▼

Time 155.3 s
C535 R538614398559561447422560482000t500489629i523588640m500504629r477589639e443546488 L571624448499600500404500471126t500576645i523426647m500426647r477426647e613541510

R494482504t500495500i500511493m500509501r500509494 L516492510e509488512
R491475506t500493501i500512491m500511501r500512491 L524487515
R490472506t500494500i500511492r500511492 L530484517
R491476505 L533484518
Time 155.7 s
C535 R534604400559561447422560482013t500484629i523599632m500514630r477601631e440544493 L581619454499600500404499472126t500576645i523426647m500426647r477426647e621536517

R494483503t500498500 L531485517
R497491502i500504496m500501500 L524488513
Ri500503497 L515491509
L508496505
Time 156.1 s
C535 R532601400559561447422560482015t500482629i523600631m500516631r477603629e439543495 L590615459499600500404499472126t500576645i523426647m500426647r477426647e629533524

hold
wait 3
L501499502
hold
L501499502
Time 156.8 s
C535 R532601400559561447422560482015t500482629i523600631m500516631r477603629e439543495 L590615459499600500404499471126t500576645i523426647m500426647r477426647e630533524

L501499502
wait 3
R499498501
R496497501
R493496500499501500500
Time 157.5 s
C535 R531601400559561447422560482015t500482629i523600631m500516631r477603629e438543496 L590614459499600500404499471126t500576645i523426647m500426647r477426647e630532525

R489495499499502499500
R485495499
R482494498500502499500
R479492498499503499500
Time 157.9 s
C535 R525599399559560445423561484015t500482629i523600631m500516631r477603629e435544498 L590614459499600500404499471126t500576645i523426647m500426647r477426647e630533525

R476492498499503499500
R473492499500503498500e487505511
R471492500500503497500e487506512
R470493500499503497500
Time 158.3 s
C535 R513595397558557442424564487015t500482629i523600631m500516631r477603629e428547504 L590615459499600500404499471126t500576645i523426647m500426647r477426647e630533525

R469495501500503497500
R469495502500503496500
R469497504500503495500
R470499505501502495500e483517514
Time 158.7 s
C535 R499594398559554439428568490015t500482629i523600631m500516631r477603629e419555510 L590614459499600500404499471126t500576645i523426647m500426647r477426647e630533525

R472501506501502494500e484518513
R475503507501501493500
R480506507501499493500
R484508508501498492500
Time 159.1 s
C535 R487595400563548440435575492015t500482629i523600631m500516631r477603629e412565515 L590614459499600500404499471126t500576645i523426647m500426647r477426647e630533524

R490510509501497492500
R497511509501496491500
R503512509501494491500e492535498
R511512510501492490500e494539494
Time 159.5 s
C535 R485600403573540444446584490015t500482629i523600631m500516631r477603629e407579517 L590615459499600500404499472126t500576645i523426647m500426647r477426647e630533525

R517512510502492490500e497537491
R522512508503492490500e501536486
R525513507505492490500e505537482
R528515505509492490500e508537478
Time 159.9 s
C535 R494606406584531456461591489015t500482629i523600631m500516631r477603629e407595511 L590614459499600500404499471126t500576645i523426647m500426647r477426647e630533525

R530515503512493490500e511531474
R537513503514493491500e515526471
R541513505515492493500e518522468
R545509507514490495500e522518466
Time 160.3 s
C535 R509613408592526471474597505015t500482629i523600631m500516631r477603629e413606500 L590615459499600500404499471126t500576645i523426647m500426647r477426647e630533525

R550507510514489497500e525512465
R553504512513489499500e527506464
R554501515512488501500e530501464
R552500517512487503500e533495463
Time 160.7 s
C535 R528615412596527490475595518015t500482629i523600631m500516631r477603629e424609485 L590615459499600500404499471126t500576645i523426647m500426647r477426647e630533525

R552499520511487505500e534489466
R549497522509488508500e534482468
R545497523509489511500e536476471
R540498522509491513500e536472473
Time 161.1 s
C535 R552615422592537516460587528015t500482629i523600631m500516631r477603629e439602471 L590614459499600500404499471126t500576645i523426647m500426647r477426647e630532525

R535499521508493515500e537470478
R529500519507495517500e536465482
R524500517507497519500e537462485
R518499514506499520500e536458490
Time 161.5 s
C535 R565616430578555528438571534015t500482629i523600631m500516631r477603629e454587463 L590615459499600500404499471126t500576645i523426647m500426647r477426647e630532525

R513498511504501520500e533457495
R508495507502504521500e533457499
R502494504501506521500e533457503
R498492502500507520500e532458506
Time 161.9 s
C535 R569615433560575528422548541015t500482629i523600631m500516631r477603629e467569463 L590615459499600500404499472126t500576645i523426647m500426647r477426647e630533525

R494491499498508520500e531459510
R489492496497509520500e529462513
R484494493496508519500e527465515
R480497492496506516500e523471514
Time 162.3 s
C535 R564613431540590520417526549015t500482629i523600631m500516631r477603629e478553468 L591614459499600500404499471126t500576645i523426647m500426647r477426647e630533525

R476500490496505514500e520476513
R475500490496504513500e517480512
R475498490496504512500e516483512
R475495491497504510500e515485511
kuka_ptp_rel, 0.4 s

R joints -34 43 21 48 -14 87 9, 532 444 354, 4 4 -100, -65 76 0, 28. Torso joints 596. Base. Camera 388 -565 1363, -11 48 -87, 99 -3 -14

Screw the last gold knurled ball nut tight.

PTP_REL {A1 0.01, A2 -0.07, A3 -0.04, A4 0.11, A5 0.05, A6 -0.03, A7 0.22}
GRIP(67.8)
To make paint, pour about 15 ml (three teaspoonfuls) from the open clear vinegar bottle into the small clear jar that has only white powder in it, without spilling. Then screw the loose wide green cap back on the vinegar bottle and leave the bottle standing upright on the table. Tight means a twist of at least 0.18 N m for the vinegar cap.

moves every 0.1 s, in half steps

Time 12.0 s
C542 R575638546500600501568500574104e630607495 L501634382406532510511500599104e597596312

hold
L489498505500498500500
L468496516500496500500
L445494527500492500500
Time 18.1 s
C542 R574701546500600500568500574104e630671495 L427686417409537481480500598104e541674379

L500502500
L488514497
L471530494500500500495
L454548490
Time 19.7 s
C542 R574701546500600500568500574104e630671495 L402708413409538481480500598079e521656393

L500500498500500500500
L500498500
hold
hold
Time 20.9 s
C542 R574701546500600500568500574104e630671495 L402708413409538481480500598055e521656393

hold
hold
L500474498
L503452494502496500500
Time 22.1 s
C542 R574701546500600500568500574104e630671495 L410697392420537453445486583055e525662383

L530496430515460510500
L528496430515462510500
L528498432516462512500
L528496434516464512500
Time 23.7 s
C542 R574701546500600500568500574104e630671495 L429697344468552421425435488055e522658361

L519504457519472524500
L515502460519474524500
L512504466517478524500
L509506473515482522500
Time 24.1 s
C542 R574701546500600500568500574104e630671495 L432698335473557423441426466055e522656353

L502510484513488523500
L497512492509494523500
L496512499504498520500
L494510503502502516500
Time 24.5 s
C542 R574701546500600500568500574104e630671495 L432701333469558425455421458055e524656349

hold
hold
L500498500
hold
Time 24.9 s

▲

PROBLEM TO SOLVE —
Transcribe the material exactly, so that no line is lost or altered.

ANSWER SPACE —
Time 155.3 s
C535 R538614398559561447422560482000t500489629i523588640m500504629r477589639e443546488 L571624448499600500404500471126t500576645i523426647m500426647r477426647e613541510

R494482504t500495500i500511493m500509501r500509494 L516492510e509488512
R491475506t500493501i500512491m500511501r500512491 L524487515
R490472506t500494500i500511492r500511492 L530484517
R491476505 L533484518
Time 155.7 s
C535 R534604400559561447422560482013t500484629i523599632m500514630r477601631e440544493 L581619454499600500404499472126t500576645i523426647m500426647r477426647e621536517

R494483503t500498500 L531485517
R497491502i500504496m500501500 L524488513
Ri500503497 L515491509
L508496505
Time 156.1 s
C535 R532601400559561447422560482015t500482629i523600631m500516631r477603629e439543495 L590615459499600500404499472126t500576645i523426647m500426647r477426647e629533524

hold
wait 3
L501499502
hold
L501499502
Time 156.8 s
C535 R532601400559561447422560482015t500482629i523600631m500516631r477603629e439543495 L590615459499600500404499471126t500576645i523426647m500426647r477426647e630533524

L501499502
wait 3
R499498501
R496497501
R493496500499501500500
Time 157.5 s
C535 R531601400559561447422560482015t500482629i523600631m500516631r477603629e438543496 L590614459499600500404499471126t500576645i523426647m500426647r477426647e630532525

R489495499499502499500
R485495499
R482494498500502499500
R479492498499503499500
Time 157.9 s
C535 R525599399559560445423561484015t500482629i523600631m500516631r477603629e435544498 L590614459499600500404499471126t500576645i523426647m500426647r477426647e630533525

R476492498499503499500
R473492499500503498500e487505511
R471492500500503497500e487506512
R470493500499503497500
Time 158.3 s
C535 R513595397558557442424564487015t500482629i523600631m500516631r477603629e428547504 L590615459499600500404499471126t500576645i523426647m500426647r477426647e630533525

R469495501500503497500
R469495502500503496500
R469497504500503495500
R470499505501502495500e483517514
Time 158.7 s
C535 R499594398559554439428568490015t500482629i523600631m500516631r477603629e419555510 L590614459499600500404499471126t500576645i523426647m500426647r477426647e630533525

R472501506501502494500e484518513
R475503507501501493500
R480506507501499493500
R484508508501498492500
Time 159.1 s
C535 R487595400563548440435575492015t500482629i523600631m500516631r477603629e412565515 L590614459499600500404499471126t500576645i523426647m500426647r477426647e630533524

R490510509501497492500
R497511509501496491500
R503512509501494491500e492535498
R511512510501492490500e494539494
Time 159.5 s
C535 R485600403573540444446584490015t500482629i523600631m500516631r477603629e407579517 L590615459499600500404499472126t500576645i523426647m500426647r477426647e630533525

R517512510502492490500e497537491
R522512508503492490500e501536486
R525513507505492490500e505537482
R528515505509492490500e508537478
Time 159.9 s
C535 R494606406584531456461591489015t500482629i523600631m500516631r477603629e407595511 L590614459499600500404499471126t500576645i523426647m500426647r477426647e630533525

R530515503512493490500e511531474
R537513503514493491500e515526471
R541513505515492493500e518522468
R545509507514490495500e522518466
Time 160.3 s
C535 R509613408592526471474597505015t500482629i523600631m500516631r477603629e413606500 L590615459499600500404499471126t500576645i523426647m500426647r477426647e630533525

R550507510514489497500e525512465
R553504512513489499500e527506464
R554501515512488501500e530501464
R552500517512487503500e533495463
Time 160.7 s
C535 R528615412596527490475595518015t500482629i523600631m500516631r477603629e424609485 L590615459499600500404499471126t500576645i523426647m500426647r477426647e630533525

R552499520511487505500e534489466
R549497522509488508500e534482468
R545497523509489511500e536476471
R540498522509491513500e536472473
Time 161.1 s
C535 R552615422592537516460587528015t500482629i523600631m500516631r477603629e439602471 L590614459499600500404499471126t500576645i523426647m500426647r477426647e630532525

R535499521508493515500e537470478
R529500519507495517500e536465482
R524500517507497519500e537462485
R518499514506499520500e536458490
Time 161.5 s
C535 R565616430578555528438571534015t500482629i523600631m500516631r477603629e454587463 L590615459499600500404499471126t500576645i523426647m500426647r477426647e630532525

R513498511504501520500e533457495
R508495507502504521500e533457499
R502494504501506521500e533457503
R498492502500507520500e532458506
Time 161.9 s
C535 R569615433560575528422548541015t500482629i523600631m500516631r477603629e467569463 L590615459499600500404499472126t500576645i523426647m500426647r477426647e630533525

R494491499498508520500e531459510
R489492496497509520500e529462513
R484494493496508519500e527465515
R480497492496506516500e523471514
Time 162.3 s
C535 R564613431540590520417526549015t500482629i523600631m500516631r477603629e478553468 L591614459499600500404499471126t500576645i523426647m500426647r477426647e630533525

R476500490496505514500e520476513
R475500490496504513500e517480512
R475498490496504512500e516483512
R475495491497504510500e515485511
kuka_ptp_rel, 0.4 s

R joints -34 43 21 48 -14 87 9, 532 444 354, 4 4 -100, -65 76 0, 28. Torso joints 596. Base. Camera 388 -565 1363, -11 48 -87, 99 -3 -14

Screw the last gold knurled ball nut tight.

PTP_REL {A1 0.01, A2 -0.07, A3 -0.04, A4 0.11, A5 0.05, A6 -0.03, A7 0.22}
GRIP(67.8)
To make paint, pour about 15 ml (three teaspoonfuls) from the open clear vinegar bottle into the small clear jar that has only white powder in it, without spilling. Then screw the loose wide green cap back on the vinegar bottle and leave the bottle standing upright on the table. Tight means a twist of at least 0.18 N m for the vinegar cap.

moves every 0.1 s, in half steps

Time 12.0 s
C542 R575638546500600501568500574104e630607495 L501634382406532510511500599104e597596312

hold
L489498505500498500500
L468496516500496500500
L445494527500492500500
Time 18.1 s
C542 R574701546500600500568500574104e630671495 L427686417409537481480500598104e541674379

L500502500
L488514497
L471530494500500500495
L454548490
Time 19.7 s
C542 R574701546500600500568500574104e630671495 L402708413409538481480500598079e521656393

L500500498500500500500
L500498500
hold
hold
Time 20.9 s
C542 R574701546500600500568500574104e630671495 L402708413409538481480500598055e521656393

hold
hold
L500474498
L503452494502496500500
Time 22.1 s
C542 R574701546500600500568500574104e630671495 L410697392420537453445486583055e525662383

L530496430515460510500
L528496430515462510500
L528498432516462512500
L528496434516464512500
Time 23.7 s
C542 R574701546500600500568500574104e630671495 L429697344468552421425435488055e522658361

L519504457519472524500
L515502460519474524500
L512504466517478524500
L509506473515482522500
Time 24.1 s
C542 R574701546500600500568500574104e630671495 L432698335473557423441426466055e522656353

L502510484513488523500
L497512492509494523500
L496512499504498520500
L494510503502502516500
Time 24.5 s
C542 R574701546500600500568500574104e630671495 L432701333469558425455421458055e524656349

hold
hold
L500498500
hold
Time 24.9 s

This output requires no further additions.